The financial services industry is well known for being fast paced, competitive and male-dominated. In fintech, women are vastly underrepresented, making up just 29% of staff in the sector, despite representing 47% of the UK workforce. But this is also an industry in transition – and growing numbers of companies now recognise the importance of promoting gender neutral pay structures and flexible working policies. As Rosie Silk, R&D tax manager at Kene Partners, explains, with the right working policies and role models, concerns about attracting women to the industry should be rapidly consigned to history.
Gender pay gaps. Endemic sexual harassment in Silicon Valley. It is easy to assume that the experience of women in the workplace has failed to improve over the past three decades. But that is patently untrue. There are many organisations within the fintech sector that are passionate advocates for generating a positive working environment, and one that has zero gender bias.
Given the challenge of recruiting high calibre individuals, companies need to encourage working practices that suit today’s attitudes towards work/life balance. Both women and men should have equal access to flexible working policies, for example.
However, of course, fintech is a young industry. Fast growing, start-up organisations will often overlook the need for flexible working models to support parents of both sexes. Indeed, in many start-ups, such flexibility is simply not an option. But this is an industry that offers choice: if flexible working is important to any individual, then look for a different employer. There is without doubt a divergence in cultural attitudes and behaviours as well as working practices in firms across the fintech sector, and it is incredibly important for both employer and employees to understand and identify those issues up front. Skills and experience alone are not enough to ensure a great fit.
This is also where female role models can play an important part, not only to inspire contemporaries and the next generation but also to set expectations within the workplace. The days when women leaders felt the need to adopt so called male leadership traits are long gone; successful women are leaders on their own terms in fintech as much as any other industry, and that is an important message.

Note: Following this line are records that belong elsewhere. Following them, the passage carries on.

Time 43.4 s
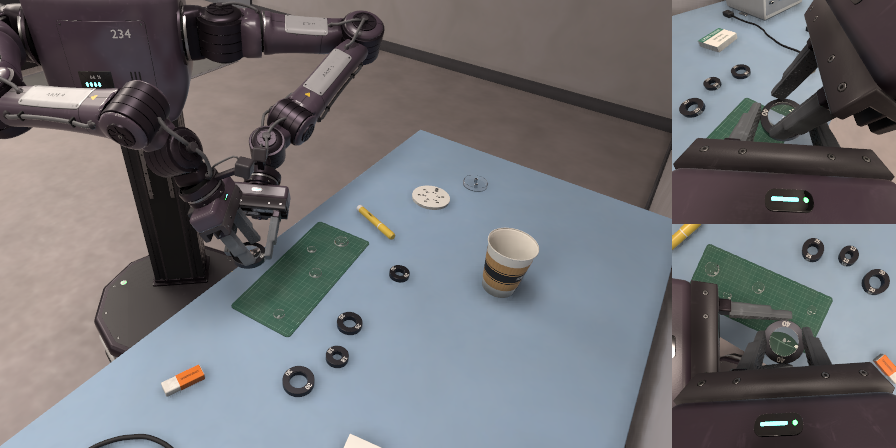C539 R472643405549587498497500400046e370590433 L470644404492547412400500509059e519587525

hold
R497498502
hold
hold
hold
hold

Attending an innovation conference recently and finding four women on a panel of five, is incredibly inspiring. Furthermore, these women can also reinforce a strong culture by acting as coaches or mentors to new starters. But it is also important to remember that changes to the workplace alone can never achieve zero gender bias without a wider change in culture, at home and in education.
Chat to any successful women in fintech, or just any successful women, and the story will be the same: they were provided with a huge amount of confidence at home, encouraged to try new experiences and treated equally. As a result they expect to be treated fairly at work and to have access to the same opportunities. They are also confident enough to take risks and embrace innovative business areas such as fintech.
For any business leaders carefully crafting good flexible working policies, don’t forget to apply the same encouragement and support once you get home from the office!
Despite the occasional negative headlines, times have without doubt changed. In addition to the support provided by switched on employers, women leaders are now becoming commonplace and acting as role models to the next generation. Companies across the board are investing in new working practices to support all staff and, as this continues, hopefully, within the next few years this conversation will be consigned to history.